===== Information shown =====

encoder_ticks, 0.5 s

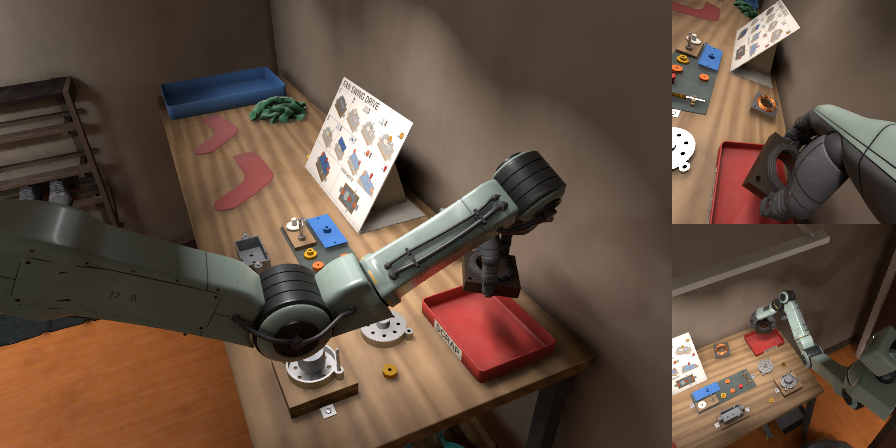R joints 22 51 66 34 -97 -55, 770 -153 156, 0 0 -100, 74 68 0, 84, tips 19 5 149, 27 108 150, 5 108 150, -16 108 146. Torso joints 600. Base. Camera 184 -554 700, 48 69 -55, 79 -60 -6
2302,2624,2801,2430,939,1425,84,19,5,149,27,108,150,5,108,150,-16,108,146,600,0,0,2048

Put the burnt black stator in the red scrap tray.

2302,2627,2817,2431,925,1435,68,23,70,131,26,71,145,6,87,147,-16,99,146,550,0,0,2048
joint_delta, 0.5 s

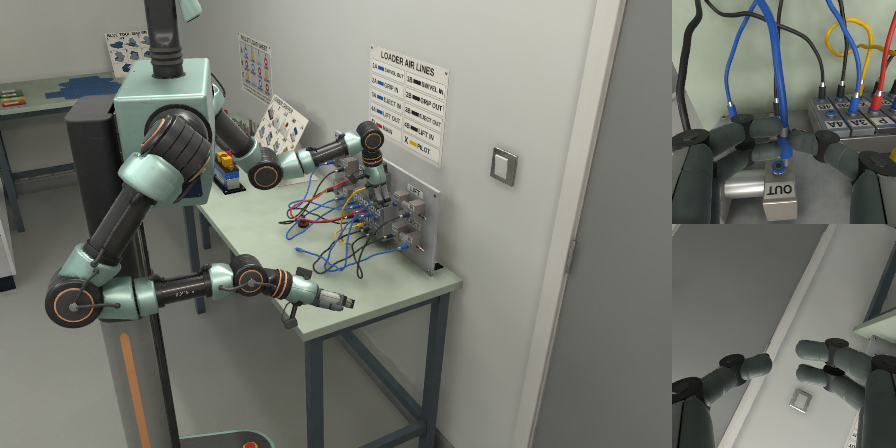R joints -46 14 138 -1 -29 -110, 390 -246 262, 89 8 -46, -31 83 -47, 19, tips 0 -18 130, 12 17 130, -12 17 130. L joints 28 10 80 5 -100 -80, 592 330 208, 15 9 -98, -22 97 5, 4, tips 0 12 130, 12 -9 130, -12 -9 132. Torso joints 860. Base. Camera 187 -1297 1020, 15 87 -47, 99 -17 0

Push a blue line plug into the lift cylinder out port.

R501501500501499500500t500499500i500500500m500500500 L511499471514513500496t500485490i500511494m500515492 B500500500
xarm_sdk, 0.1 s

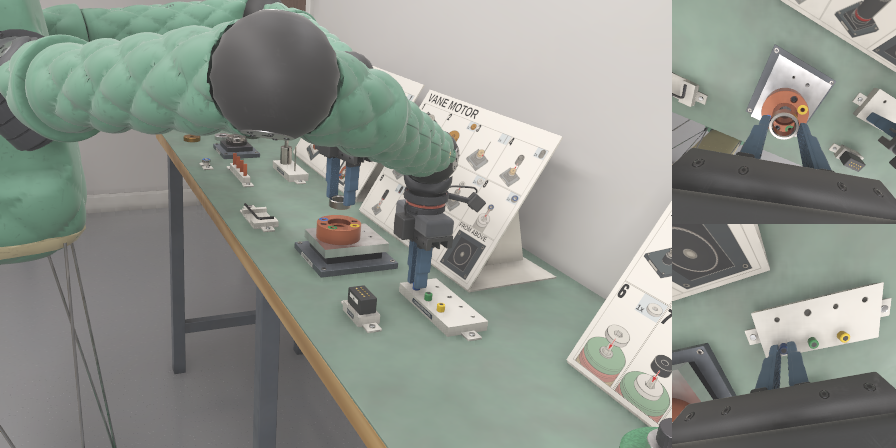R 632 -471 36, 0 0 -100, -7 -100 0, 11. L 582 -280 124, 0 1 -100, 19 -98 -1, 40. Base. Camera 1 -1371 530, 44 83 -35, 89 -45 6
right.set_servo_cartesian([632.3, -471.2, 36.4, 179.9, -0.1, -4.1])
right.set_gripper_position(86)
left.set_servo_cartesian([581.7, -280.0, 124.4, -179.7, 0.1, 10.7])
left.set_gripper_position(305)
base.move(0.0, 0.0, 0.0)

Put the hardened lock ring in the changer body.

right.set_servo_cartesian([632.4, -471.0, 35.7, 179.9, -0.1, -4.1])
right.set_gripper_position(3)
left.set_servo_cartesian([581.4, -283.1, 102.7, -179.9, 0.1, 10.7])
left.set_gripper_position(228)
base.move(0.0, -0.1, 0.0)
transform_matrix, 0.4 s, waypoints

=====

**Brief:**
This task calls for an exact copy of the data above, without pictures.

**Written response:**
encoder_ticks, 0.5 s

R joints 22 51 66 34 -97 -55, 770 -153 156, 0 0 -100, 74 68 0, 84, tips 19 5 149, 27 108 150, 5 108 150, -16 108 146. Torso joints 600. Base. Camera 184 -554 700, 48 69 -55, 79 -60 -6
2302,2624,2801,2430,939,1425,84,19,5,149,27,108,150,5,108,150,-16,108,146,600,0,0,2048

Put the burnt black stator in the red scrap tray.

2302,2627,2817,2431,925,1435,68,23,70,131,26,71,145,6,87,147,-16,99,146,550,0,0,2048
joint_delta, 0.5 s

R joints -46 14 138 -1 -29 -110, 390 -246 262, 89 8 -46, -31 83 -47, 19, tips 0 -18 130, 12 17 130, -12 17 130. L joints 28 10 80 5 -100 -80, 592 330 208, 15 9 -98, -22 97 5, 4, tips 0 12 130, 12 -9 130, -12 -9 132. Torso joints 860. Base. Camera 187 -1297 1020, 15 87 -47, 99 -17 0

Push a blue line plug into the lift cylinder out port.

R501501500501499500500t500499500i500500500m500500500 L511499471514513500496t500485490i500511494m500515492 B500500500
xarm_sdk, 0.1 s

R 632 -471 36, 0 0 -100, -7 -100 0, 11. L 582 -280 124, 0 1 -100, 19 -98 -1, 40. Base. Camera 1 -1371 530, 44 83 -35, 89 -45 6
right.set_servo_cartesian([632.3, -471.2, 36.4, 179.9, -0.1, -4.1])
right.set_gripper_position(86)
left.set_servo_cartesian([581.7, -280.0, 124.4, -179.7, 0.1, 10.7])
left.set_gripper_position(305)
base.move(0.0, 0.0, 0.0)

Put the hardened lock ring in the changer body.

right.set_servo_cartesian([632.4, -471.0, 35.7, 179.9, -0.1, -4.1])
right.set_gripper_position(3)
left.set_servo_cartesian([581.4, -283.1, 102.7, -179.9, 0.1, 10.7])
left.set_gripper_position(228)
base.move(0.0, -0.1, 0.0)
transform_matrix, 0.4 s, waypoints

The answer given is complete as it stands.